История Шарлотты Фортен — великолепный пример социального давления, которое со всех сторон оказывалось на молодых женщин из немногочисленной негритянской элиты. В ее семье никогда не было рабов. Современники описывали их образ жизни как “несусветно богатый и элегантный”. Но отец Шарлотты в какой-то момент не смог больше терпеть расизм американского общества и после смерти жены уехал в Англию. Шарлотта осталась на попечении деда с бабушкой и теток. Ее учили дома гувернантки — не было достаточно хороших школ для негритянских детей. В четырнадцать лет она поступила в расово смешанную прогрессивную школу в Сэлеме (Массачуссеттс) и там познакомилась со всеми известным аболиционистами, включая Вильяма Ллойда Гаррисона, Марию Уэстон Чапмен и Лидию Марию Чайлд. Но она чувствовала себя брошенной и изолированной. Книги заменили ей подруг, и она проводила много времени в погоне за интеллектуальным совершенством. Но чувство неполноценности продолжало ее преследовать. Хотя Шарлотта и сердилась на образованных белых за их расизм, она не могла не пропитаться их идеями настолько, чтобы не ощущать себя выше большинства соплеменников. “У него такое приятное доброе лицо, — писала он про чернокожего солдата Армии северян, — на него приятно смотреть, хоть оно и черное”.

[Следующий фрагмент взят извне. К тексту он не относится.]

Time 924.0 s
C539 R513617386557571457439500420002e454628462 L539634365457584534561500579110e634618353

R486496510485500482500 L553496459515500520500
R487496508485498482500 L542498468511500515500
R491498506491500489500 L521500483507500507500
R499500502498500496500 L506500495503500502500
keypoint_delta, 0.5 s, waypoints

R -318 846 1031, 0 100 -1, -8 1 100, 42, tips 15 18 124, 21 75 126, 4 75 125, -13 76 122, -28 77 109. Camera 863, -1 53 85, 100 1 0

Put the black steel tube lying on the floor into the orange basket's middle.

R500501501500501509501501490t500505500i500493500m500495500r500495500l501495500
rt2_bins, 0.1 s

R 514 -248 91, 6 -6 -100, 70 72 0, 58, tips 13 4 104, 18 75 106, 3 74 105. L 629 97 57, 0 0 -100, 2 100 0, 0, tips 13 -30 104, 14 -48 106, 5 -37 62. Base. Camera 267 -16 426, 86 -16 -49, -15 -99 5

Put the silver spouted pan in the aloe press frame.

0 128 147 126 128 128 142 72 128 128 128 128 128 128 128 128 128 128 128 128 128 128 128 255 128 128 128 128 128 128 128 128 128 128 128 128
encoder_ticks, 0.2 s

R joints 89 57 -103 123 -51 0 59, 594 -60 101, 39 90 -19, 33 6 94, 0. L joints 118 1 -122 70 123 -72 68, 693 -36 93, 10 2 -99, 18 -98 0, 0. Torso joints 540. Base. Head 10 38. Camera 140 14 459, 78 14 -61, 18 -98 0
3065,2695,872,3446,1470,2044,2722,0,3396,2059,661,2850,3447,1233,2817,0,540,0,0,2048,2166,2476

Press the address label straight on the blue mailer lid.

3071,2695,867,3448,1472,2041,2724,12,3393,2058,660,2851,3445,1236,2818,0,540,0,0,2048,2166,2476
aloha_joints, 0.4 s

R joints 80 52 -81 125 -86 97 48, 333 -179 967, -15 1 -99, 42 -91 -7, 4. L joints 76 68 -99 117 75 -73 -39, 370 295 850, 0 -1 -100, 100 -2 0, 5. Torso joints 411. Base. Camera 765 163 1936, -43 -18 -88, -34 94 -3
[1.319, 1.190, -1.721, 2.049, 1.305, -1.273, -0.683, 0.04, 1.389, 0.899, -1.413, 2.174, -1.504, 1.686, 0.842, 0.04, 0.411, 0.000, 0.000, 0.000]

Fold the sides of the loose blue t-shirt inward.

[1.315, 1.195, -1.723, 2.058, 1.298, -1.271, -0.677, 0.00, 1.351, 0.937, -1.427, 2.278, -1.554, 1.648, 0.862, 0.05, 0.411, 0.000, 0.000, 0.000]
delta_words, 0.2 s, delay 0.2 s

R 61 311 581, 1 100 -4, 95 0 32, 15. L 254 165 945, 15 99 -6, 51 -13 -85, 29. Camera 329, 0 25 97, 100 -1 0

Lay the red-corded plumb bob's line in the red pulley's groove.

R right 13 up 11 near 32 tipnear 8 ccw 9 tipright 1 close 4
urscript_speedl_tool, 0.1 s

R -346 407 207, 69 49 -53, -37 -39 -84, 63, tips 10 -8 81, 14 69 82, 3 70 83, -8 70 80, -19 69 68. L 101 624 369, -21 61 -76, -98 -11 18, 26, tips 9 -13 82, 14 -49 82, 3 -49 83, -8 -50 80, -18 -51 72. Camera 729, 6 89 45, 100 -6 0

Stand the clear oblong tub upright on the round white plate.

Еще не закончилась Гражданская война, а Шарлотта поехала в Южную Каролину преподавать освобожденным рабам. Сначала они не знали, как к ней обращаться и на какой козе к ней подъехать. Ведь на вид она не заслуживала ни почтительности, предназначенной для белых, ни дружеской фамильярности, предназначенной “для своих”. Она сумела расположить их к себе игрой на пианино, и работа начала приносить ей радость. А вот личная жизнь не ладилась. Она подружилась с неким Дэвидом Торпом, выходцем из Род-Айленда, который управлял плантацией по соседству. Все тут же начали чесать языки насчет янки-управляющего и черной учительницы. “По слухам я ему больше чем нравлюсь, — грустно записала Шарлотта в своем дневнике, — но каким бы он ни был добрым и либеральным, он никогда не полюбит кого-то из моей расы”.
Наверное, Шарлотта потратила много сил на то, чтобы уговорить себя, что семья и брак ей не светят, и научиться как-то жить с этой реальностью. Но когда ей было сорок лет, она познакомилась с Фрэнсисом Гримке, рожденным в рабстве племянником Ангелины и Сары, которого тетушки послали учиться в Принстон. Гримке был пастором и, хотя и был на двенадцать лет младше Шарлотты, но разделял ее интеллектуальные интересы и мотивацию помогать соплеменникам. Будучи сыном белого и негритянки, он, наверное, разделял с ней и чувство непринадлежности ни к той, ни к другой расе. Они совместно писали и преподавали, наслаждались интеллектуальными беседами и прожили вместе в любви и согласии до 1914 года, когда Шарлотта умерла в возрасте 76 лет.